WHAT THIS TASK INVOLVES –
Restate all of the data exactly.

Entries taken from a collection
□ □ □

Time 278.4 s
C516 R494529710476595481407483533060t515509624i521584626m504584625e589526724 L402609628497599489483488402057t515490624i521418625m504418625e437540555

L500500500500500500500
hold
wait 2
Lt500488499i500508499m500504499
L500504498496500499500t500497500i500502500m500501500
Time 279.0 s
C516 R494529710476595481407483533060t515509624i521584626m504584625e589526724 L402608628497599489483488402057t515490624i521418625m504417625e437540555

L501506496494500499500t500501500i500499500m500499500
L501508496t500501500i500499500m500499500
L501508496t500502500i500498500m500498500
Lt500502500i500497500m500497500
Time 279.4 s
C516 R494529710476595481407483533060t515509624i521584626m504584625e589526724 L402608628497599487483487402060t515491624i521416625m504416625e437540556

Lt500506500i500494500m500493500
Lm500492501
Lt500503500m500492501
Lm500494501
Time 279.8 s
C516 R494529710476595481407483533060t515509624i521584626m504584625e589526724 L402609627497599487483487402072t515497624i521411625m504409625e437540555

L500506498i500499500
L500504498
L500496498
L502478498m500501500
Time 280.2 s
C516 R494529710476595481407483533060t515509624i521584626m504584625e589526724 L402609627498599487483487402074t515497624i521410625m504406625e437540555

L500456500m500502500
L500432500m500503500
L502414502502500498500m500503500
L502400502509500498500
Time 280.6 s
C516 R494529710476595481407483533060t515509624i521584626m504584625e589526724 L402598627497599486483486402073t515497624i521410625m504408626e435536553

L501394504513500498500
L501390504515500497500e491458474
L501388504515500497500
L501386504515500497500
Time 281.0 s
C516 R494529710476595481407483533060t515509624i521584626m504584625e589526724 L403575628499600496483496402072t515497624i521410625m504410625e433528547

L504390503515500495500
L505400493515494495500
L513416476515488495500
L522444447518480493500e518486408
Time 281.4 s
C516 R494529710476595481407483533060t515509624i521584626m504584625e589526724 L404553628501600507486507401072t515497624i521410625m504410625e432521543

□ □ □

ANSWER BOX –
Time 278.4 s
C516 R494529710476595481407483533060t515509624i521584626m504584625e589526724 L402609628497599489483488402057t515490624i521418625m504418625e437540555

L500500500500500500500
hold
wait 2
Lt500488499i500508499m500504499
L500504498496500499500t500497500i500502500m500501500
Time 279.0 s
C516 R494529710476595481407483533060t515509624i521584626m504584625e589526724 L402608628497599489483488402057t515490624i521418625m504417625e437540555

L501506496494500499500t500501500i500499500m500499500
L501508496t500501500i500499500m500499500
L501508496t500502500i500498500m500498500
Lt500502500i500497500m500497500
Time 279.4 s
C516 R494529710476595481407483533060t515509624i521584626m504584625e589526724 L402608628497599487483487402060t515491624i521416625m504416625e437540556

Lt500506500i500494500m500493500
Lm500492501
Lt500503500m500492501
Lm500494501
Time 279.8 s
C516 R494529710476595481407483533060t515509624i521584626m504584625e589526724 L402609627497599487483487402072t515497624i521411625m504409625e437540555

L500506498i500499500
L500504498
L500496498
L502478498m500501500
Time 280.2 s
C516 R494529710476595481407483533060t515509624i521584626m504584625e589526724 L402609627498599487483487402074t515497624i521410625m504406625e437540555

L500456500m500502500
L500432500m500503500
L502414502502500498500m500503500
L502400502509500498500
Time 280.6 s
C516 R494529710476595481407483533060t515509624i521584626m504584625e589526724 L402598627497599486483486402073t515497624i521410625m504408626e435536553

L501394504513500498500
L501390504515500497500e491458474
L501388504515500497500
L501386504515500497500
Time 281.0 s
C516 R494529710476595481407483533060t515509624i521584626m504584625e589526724 L403575628499600496483496402072t515497624i521410625m504410625e433528547

L504390503515500495500
L505400493515494495500
L513416476515488495500
L522444447518480493500e518486408
Time 281.4 s
C516 R494529710476595481407483533060t515509624i521584626m504584625e589526724 L404553628501600507486507401072t515497624i521410625m504410625e432521543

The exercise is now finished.